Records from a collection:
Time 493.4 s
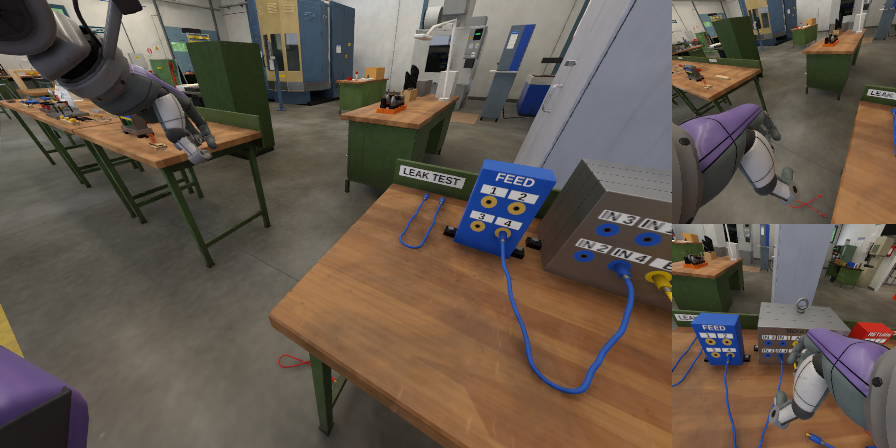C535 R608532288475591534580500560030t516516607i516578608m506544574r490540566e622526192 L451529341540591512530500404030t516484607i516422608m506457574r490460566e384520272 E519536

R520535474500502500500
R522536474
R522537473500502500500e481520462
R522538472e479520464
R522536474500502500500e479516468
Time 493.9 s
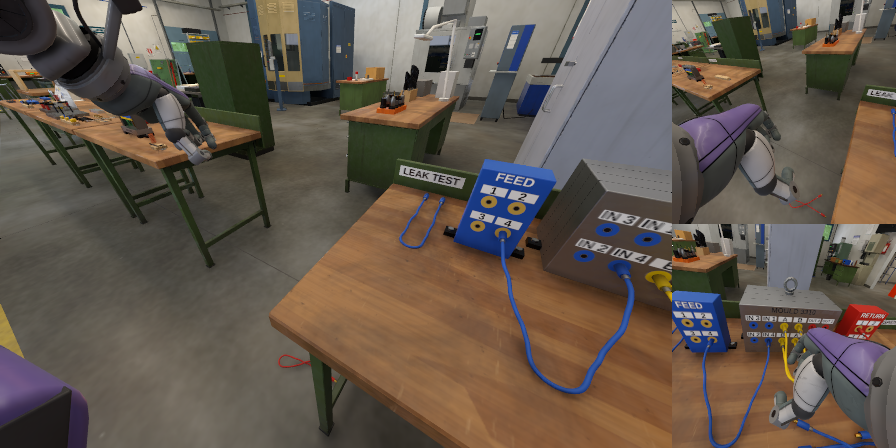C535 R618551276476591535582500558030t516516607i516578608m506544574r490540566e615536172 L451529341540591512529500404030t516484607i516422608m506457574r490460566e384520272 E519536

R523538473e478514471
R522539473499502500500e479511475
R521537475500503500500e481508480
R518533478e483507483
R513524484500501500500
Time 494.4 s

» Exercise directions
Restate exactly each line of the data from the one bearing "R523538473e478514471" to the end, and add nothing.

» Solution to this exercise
R523538473e478514471
R522539473499502500500e479511475
R521537475500503500500e481508480
R518533478e483507483
R513524484500501500500
Time 494.4 s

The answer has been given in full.